Bertelsmann Stiftung
Zusätzlich zu den Unterschieden zwischen den Wertemilieus haben wir in der Studie geprüft, inwieweit sich die Einstellungen auch hinsichtlich Einkommen, Bildungsgrad, Alter, Ost- und Westdeutschland sowie nach Parteineigung unterscheiden. Diese Befunde sind in der Studie ebenfalls ausgewiesen, fallen in der Regel aber weniger deutlich aus als die Unterschiede hinsichtlich der Werthaltungen.Die Veränderungsbereitschaft für mehr Klimaschutz ist groß
Insgesamt ist mit 72 Prozent die Mehrheit der Befragten der Meinung, dass wir für die Bewältigung des Klimawandels tiefgreifende gesellschaftliche und soziale Veränderungen brauchen; diese Ansicht zieht sich durch die meisten Wertemilieus. Bei den Maßnahmen gehen die Meinungen stärker auseinander. Während die einen – vor allem die Leistungsorientierten mit einem Anteil von 43 Prozent – stärker auf den technologischen Fortschritt setzen, gehen die anderen davon aus, dass wirksamer Klimaschutz nicht ohne spürbare Veränderungen in unserem Alltagsverhalten machbar ist. Unter Materialist:innen ist jedoch nur eine Minderheit (43 Prozent) veränderungsbereit; in diesem Milieu geht mit 39 Prozent ein großer Anteil davon aus, dass der Klimawandel ein natürliches Phänomen ist und die Natur sich selbst regeneriert.Bertelsmann Stiftung
Zusammenleben in Vielfalt: Grenzen der Offenheit
Die vertretbare kulturelle und religiöse Vielfalt in der Gesellschaft fassen vor allem Idealist:innen (63 Prozent) und Humanist:innen (64 Prozent) weit und sehen den notwendigen Rahmen durch das Grundgesetz definiert.

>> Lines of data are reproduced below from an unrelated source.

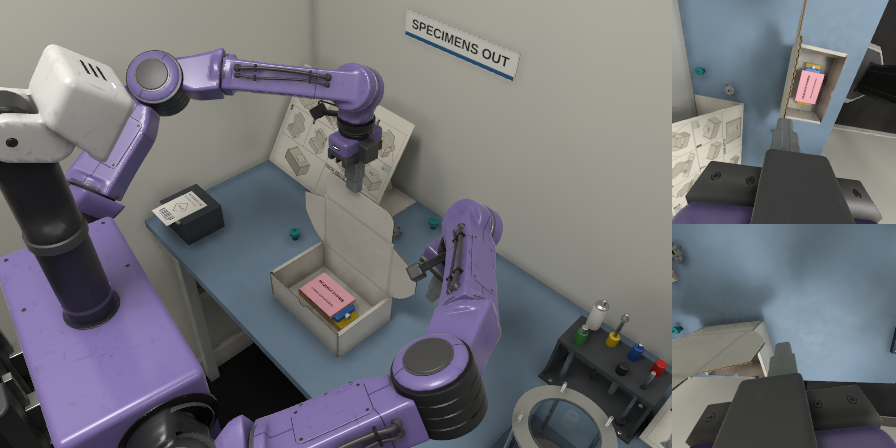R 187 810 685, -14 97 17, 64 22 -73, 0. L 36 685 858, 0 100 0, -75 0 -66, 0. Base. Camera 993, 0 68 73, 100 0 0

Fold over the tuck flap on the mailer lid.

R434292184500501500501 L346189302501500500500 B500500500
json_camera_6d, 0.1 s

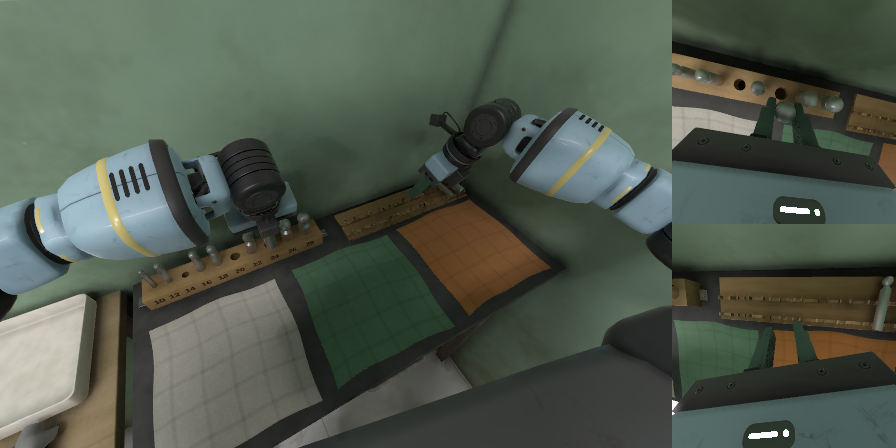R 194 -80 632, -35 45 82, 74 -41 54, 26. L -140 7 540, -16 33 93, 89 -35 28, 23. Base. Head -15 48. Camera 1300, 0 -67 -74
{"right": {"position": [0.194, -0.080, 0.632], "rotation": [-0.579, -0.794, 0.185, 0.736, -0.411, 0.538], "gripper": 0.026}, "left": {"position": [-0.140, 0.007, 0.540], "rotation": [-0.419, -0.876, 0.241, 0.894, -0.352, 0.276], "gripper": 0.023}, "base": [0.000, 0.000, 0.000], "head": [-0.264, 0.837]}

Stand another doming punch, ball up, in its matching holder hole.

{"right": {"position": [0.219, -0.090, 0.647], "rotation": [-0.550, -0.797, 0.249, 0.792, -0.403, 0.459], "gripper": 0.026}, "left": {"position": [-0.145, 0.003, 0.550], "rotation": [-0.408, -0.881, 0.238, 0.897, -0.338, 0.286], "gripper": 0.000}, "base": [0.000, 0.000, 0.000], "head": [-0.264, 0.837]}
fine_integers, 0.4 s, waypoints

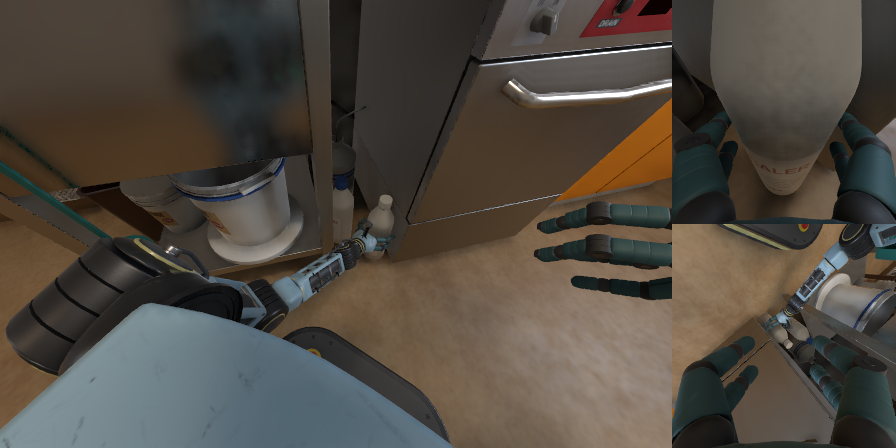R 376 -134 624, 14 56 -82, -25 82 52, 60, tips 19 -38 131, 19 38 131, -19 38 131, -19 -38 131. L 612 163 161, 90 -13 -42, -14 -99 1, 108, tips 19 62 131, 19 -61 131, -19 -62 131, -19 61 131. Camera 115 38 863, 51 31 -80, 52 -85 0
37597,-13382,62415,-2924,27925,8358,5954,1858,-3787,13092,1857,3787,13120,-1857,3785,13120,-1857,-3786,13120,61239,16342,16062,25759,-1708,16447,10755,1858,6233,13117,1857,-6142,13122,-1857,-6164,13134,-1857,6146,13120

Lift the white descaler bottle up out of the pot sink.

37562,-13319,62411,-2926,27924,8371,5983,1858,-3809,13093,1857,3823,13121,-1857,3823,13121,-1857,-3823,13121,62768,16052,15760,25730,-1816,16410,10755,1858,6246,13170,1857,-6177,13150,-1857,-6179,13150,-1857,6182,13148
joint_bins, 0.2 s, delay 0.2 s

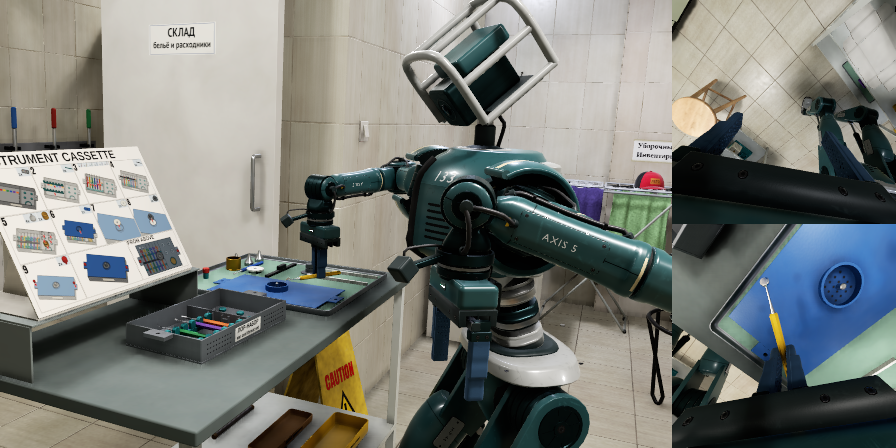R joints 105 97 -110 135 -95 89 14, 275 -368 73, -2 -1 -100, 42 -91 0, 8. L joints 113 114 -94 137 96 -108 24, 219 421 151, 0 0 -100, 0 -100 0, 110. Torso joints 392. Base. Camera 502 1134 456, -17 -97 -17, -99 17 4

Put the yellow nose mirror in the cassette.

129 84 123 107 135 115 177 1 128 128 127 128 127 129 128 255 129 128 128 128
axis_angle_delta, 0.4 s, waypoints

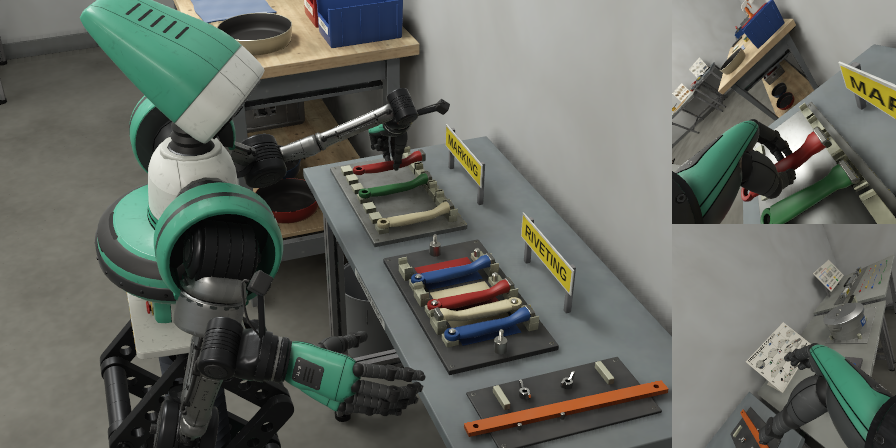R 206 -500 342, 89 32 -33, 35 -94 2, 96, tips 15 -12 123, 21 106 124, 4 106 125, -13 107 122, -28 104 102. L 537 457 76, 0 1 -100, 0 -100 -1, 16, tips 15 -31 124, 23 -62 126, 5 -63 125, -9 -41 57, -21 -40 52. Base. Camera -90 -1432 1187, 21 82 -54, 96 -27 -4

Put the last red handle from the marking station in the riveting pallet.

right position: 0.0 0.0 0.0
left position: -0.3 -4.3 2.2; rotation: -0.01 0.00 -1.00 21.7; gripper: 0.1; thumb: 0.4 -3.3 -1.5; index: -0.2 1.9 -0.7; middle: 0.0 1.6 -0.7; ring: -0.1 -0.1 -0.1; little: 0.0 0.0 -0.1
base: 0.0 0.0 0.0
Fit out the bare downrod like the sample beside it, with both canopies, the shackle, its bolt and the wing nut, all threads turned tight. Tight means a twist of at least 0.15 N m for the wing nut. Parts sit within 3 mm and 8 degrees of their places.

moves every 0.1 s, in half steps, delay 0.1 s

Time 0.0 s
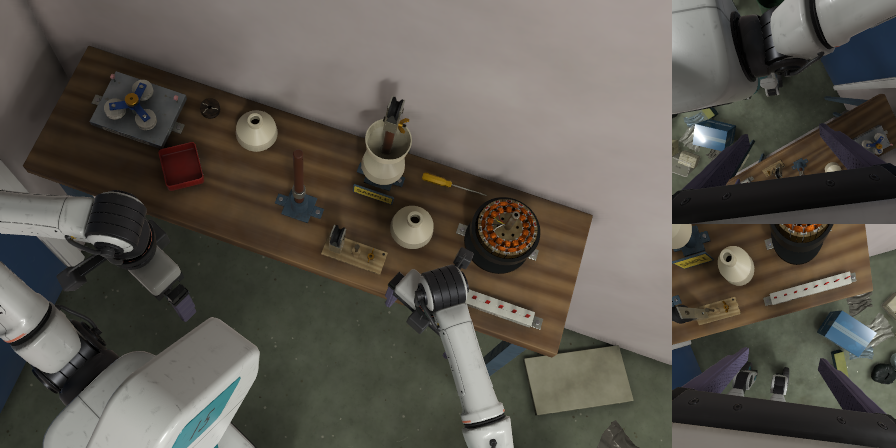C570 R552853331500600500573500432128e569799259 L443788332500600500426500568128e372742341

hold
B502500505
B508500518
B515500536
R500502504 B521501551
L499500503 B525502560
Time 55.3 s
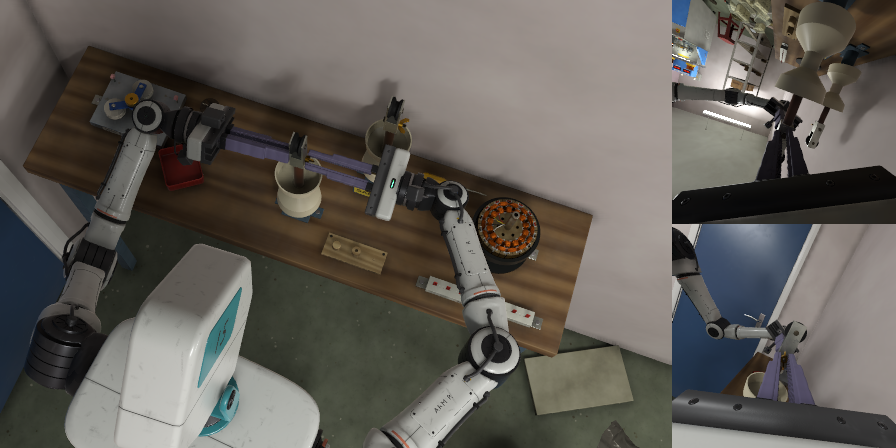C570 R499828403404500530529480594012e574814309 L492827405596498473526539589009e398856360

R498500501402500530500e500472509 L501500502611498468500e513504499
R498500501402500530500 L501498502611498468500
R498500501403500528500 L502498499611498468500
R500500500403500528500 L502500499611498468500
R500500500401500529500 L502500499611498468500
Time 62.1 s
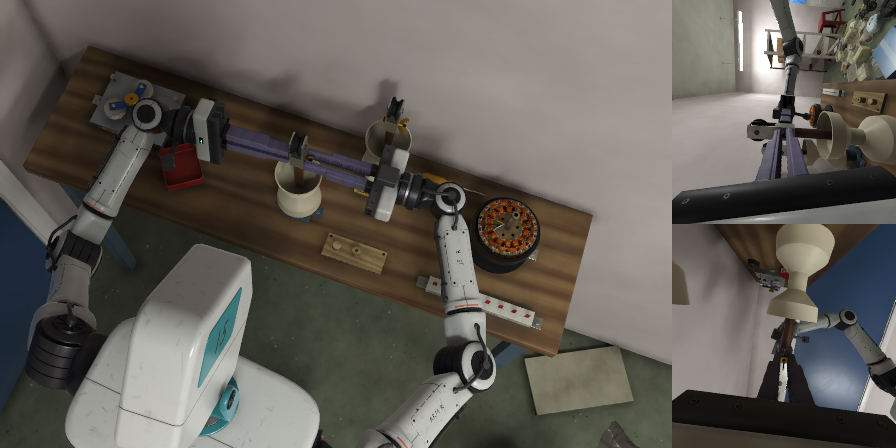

Leistungsorientierte (55 Prozent) plädieren eher für eine engere Grenzsetzung, die sich an westeuropäischen Standards orientiert. Wiederum sind es die Materialist:innen, die am deutlichsten abweichen: Unter ihnen halten insgesamt 80 Prozent entweder nur eine „vertraute“ Vielfalt im westeuropäischen Rahmen für hinnehmbar oder erwarten sogar eine Anpassung an eine „deutsche Leitkultur“. Vielfalt als solche wird insgesamt nur von einer sehr kleinen Minderheit der Befragten abgelehnt (2 Prozent). Wenn es um das Kopftuch geht, wird jedoch eine Polarisierung quer durch alle Wertemilieus sichtbar.